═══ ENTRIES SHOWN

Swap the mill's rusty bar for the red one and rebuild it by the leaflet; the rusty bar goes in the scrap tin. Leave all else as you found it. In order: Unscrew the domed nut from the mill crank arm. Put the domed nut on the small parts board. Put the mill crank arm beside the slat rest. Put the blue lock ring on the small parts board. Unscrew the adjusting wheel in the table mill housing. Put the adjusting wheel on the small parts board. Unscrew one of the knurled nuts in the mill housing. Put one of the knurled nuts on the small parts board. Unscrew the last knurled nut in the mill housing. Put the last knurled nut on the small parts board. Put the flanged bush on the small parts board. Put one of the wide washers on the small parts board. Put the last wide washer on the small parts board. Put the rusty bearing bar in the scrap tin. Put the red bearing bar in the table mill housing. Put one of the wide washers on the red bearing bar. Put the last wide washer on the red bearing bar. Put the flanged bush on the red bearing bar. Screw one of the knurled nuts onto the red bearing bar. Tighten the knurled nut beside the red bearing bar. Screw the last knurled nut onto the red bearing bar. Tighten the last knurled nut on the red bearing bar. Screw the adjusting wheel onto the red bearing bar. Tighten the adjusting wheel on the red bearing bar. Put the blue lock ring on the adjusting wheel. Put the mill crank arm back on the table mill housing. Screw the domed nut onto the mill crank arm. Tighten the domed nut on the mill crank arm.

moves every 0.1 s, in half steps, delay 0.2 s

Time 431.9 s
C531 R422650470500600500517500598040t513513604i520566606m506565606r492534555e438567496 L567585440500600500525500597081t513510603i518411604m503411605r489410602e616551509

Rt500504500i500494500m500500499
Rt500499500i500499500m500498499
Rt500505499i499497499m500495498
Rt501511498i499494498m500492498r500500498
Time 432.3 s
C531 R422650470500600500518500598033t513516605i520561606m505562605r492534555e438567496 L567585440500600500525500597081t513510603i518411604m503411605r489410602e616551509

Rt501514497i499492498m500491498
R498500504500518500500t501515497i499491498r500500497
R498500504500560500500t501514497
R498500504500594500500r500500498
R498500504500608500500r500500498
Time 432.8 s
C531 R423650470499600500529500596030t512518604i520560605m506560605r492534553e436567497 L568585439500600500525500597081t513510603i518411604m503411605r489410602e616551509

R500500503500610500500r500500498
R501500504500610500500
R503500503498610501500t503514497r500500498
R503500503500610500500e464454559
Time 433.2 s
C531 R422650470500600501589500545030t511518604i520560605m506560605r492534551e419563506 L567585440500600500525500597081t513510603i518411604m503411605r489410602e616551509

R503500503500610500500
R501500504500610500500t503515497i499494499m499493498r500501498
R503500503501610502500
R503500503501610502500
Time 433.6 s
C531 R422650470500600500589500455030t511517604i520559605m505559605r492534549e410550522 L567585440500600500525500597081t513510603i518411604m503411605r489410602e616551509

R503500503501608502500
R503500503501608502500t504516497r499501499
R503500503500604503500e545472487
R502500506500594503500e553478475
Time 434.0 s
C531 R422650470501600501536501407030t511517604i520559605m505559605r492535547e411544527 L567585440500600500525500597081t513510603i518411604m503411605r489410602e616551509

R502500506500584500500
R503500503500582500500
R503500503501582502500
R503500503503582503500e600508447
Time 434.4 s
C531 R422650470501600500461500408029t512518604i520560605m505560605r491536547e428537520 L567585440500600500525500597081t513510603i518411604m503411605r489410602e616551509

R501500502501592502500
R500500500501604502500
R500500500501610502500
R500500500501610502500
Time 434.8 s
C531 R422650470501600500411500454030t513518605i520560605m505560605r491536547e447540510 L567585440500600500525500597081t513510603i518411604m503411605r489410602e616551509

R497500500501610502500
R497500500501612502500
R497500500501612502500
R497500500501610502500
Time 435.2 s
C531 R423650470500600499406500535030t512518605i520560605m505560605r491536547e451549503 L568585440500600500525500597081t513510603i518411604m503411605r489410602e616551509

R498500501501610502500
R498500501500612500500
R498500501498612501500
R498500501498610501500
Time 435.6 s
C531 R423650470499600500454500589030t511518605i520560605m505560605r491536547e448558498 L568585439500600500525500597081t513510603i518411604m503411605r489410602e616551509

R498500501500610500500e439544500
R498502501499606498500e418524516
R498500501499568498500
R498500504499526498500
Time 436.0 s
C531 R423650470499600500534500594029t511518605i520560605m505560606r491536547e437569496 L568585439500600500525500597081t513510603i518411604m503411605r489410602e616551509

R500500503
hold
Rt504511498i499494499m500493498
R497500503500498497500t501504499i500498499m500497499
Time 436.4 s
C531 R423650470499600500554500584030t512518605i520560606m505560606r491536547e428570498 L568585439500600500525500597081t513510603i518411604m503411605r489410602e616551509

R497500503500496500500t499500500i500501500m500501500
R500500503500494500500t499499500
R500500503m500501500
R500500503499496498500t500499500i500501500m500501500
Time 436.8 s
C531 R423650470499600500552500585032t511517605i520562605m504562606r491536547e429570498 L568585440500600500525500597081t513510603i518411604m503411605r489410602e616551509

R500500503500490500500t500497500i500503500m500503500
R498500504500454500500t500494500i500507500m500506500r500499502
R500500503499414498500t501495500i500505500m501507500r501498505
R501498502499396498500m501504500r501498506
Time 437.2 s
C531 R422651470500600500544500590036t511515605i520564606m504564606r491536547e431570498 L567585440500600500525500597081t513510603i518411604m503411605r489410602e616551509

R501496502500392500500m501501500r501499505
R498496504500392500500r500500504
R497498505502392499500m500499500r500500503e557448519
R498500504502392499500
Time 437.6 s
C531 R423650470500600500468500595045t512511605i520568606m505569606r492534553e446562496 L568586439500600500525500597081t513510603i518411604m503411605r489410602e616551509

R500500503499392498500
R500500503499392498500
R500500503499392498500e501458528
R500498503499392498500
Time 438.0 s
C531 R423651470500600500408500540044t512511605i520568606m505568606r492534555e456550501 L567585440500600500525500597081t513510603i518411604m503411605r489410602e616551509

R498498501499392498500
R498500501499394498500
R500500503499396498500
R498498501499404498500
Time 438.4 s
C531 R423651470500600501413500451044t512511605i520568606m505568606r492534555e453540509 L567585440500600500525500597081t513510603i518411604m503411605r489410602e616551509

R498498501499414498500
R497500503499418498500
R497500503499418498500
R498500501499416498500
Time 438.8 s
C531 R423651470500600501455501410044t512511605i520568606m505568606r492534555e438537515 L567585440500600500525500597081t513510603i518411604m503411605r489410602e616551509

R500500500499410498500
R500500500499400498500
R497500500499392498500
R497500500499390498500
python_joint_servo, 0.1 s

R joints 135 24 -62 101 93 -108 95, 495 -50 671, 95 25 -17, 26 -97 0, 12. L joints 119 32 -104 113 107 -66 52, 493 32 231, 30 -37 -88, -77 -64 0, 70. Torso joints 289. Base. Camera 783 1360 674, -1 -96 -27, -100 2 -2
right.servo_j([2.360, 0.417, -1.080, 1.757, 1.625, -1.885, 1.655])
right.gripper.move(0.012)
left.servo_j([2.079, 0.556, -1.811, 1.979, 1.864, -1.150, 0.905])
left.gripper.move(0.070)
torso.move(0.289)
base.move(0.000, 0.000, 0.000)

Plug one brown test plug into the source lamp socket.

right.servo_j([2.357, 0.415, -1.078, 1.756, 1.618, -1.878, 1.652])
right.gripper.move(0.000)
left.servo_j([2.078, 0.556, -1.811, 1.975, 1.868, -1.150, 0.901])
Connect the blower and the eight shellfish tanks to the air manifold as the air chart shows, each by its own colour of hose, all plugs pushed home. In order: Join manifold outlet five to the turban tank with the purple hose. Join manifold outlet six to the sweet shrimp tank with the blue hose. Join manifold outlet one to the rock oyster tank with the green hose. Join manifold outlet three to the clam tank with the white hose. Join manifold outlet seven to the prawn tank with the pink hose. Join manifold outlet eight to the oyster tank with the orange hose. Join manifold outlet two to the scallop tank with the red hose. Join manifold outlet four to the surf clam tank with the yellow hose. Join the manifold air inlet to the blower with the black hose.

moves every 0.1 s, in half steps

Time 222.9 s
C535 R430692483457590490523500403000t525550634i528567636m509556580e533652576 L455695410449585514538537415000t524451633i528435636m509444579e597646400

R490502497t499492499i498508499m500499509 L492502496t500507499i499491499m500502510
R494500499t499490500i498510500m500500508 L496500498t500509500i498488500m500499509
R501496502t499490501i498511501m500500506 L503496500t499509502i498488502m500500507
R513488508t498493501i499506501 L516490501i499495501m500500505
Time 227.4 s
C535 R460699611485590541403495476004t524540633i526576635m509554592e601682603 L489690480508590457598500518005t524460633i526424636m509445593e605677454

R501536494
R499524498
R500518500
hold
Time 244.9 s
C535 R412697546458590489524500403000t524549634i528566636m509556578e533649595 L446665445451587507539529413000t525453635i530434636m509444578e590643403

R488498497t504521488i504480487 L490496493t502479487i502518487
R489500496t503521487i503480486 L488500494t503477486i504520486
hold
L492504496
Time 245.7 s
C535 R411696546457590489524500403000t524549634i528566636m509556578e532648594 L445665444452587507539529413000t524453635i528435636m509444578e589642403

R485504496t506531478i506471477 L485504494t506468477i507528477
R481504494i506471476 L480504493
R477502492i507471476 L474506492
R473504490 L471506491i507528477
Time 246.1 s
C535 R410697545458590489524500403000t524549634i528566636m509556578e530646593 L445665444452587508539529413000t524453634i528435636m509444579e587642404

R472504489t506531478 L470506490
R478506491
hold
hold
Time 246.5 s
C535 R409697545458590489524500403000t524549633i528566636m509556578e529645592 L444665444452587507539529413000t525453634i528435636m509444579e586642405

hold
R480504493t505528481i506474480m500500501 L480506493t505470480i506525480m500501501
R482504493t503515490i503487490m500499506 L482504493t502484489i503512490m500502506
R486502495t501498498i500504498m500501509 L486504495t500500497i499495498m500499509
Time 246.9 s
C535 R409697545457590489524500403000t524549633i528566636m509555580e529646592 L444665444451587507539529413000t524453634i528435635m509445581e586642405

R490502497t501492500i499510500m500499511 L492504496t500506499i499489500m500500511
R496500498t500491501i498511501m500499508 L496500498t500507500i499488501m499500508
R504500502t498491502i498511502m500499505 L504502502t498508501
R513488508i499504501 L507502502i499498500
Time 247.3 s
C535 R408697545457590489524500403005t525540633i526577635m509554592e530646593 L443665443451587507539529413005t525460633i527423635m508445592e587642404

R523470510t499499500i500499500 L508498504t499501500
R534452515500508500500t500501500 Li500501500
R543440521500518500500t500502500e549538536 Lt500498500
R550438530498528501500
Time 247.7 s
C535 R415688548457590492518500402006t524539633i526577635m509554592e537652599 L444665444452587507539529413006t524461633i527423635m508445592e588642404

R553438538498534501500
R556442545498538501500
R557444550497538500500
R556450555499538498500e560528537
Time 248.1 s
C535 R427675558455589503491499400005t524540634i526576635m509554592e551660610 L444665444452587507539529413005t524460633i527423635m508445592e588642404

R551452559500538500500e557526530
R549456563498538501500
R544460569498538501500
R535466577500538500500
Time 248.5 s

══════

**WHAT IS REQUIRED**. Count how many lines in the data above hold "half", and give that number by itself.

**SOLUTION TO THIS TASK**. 2